Input: nums = [1,1,1], k = 2

Output: 2

Example 2:

Input: nums = [1,2,3], k = 3

Output: 2

Constraints:

• 1 <= nums.length <= 2 * 104
• -1000 <= nums[i] <= 1000
• -107 <= k <= 107

Solution

import java.util.HashMap;
import java.util.Map;

public class Solution {
    public int subarraySum(int[] nums, int k) {
        int tempSum = 0;
        int ret = 0;
        Map<Integer, Integer> sumCount = new HashMap<>();
        sumCount.put(0, 1);
        for (int i : nums) {
            tempSum += i;
            if (sumCount.containsKey(tempSum - k)) {
                ret += sumCount.get(tempSum - k);
            }
            if (sumCount.get(tempSum) != null) {
                sumCount.put(tempSum, sumCount.get(tempSum) + 1);
            } else {
                sumCount.put(tempSum, 1);
            }
        }
        return ret;
    }
}

Time Complexity (Big O Time):

The program uses a single pass through the input array nums, maintaining a running sum tempSum. Within the loop, it checks if tempSum - k exists in the sumCount map, and if it does, it increments the result variable ret. This loop iterates through the entire nums array once.
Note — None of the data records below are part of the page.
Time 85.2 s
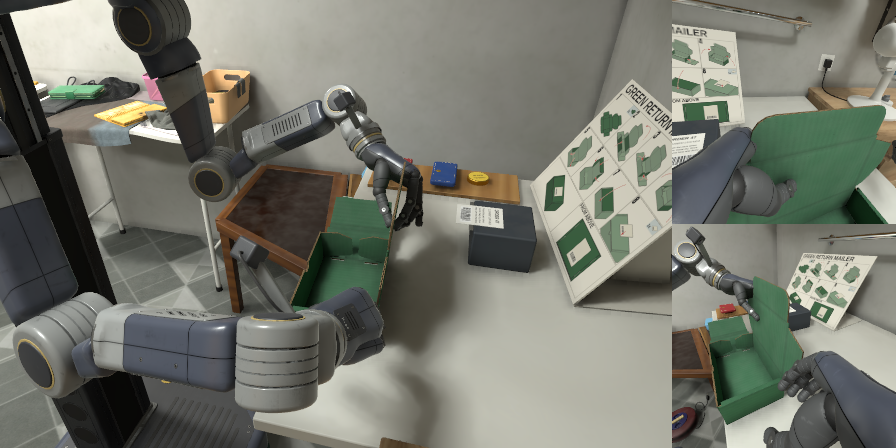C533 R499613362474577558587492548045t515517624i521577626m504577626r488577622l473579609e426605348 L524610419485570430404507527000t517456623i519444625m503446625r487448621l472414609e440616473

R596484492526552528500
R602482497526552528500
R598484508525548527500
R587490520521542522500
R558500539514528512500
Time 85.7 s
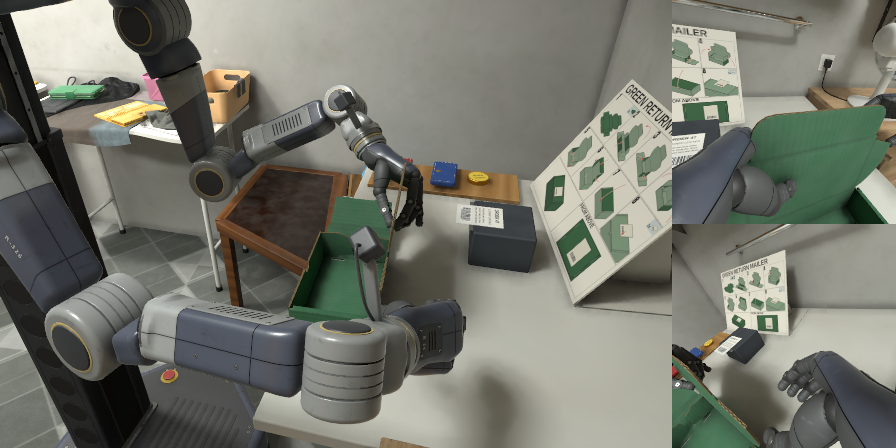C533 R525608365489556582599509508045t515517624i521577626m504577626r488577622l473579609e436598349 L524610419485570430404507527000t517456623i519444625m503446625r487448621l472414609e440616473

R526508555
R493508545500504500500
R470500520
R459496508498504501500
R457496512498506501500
1. The loop iterates through the entire nums array, which has ‘n’ elements, where ‘n’ is the length of the input array.

2. Inside the loop, the operations involving the sumCount map, such as checking for a key’s existence and updating its value, have an average time complexity of O(1) due to the use of a hash map.
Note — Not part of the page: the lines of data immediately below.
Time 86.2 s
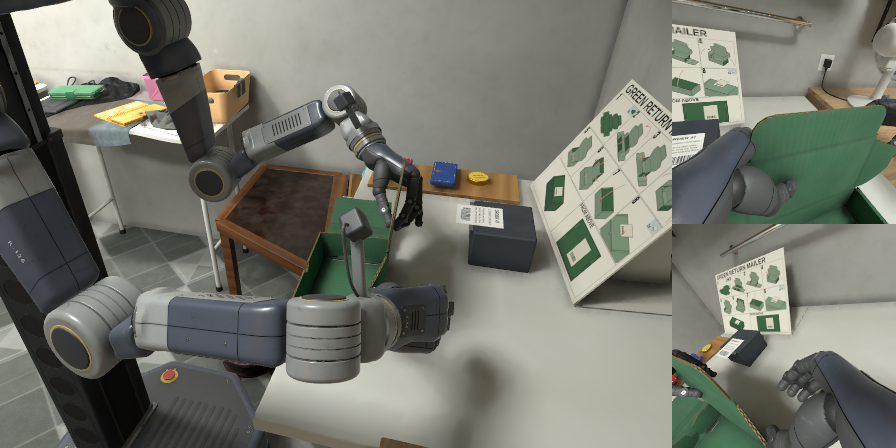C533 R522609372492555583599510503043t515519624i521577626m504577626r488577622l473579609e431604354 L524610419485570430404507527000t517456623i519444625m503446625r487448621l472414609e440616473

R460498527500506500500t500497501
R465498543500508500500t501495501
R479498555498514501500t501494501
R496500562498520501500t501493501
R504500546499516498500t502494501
Therefore, the overall time complexity of the program is O(n), where ‘n’ is the length of the input array nums. The dominant factor is the loop that iterates through the array.

Space Complexity (Big O Space):

The space complexity of the program is determined by the additional data structures used, including the sumCount map and a few integer variables.

1. The sumCount map stores at most ‘n’ unique sums from the input array nums, where ‘n’ is the length of the array. Therefore, the space used by the map is O(n) in the worst case.

2. The other integer variables (tempSum and ret) used to keep track of the current sum and the result require constant space, O(1).

Hence, the overall space complexity of the program is O(n), where ‘n’ is the length of the input array nums. The dominant factor in the space complexity is the sumCount map.

In summary, the provided program has a time complexity of O(n) and a space complexity of O(n), where ‘n’ is the length of the input array nums. It efficiently counts the number of subarrays with a sum equal to the target ‘k’ using a map to store intermediate sums.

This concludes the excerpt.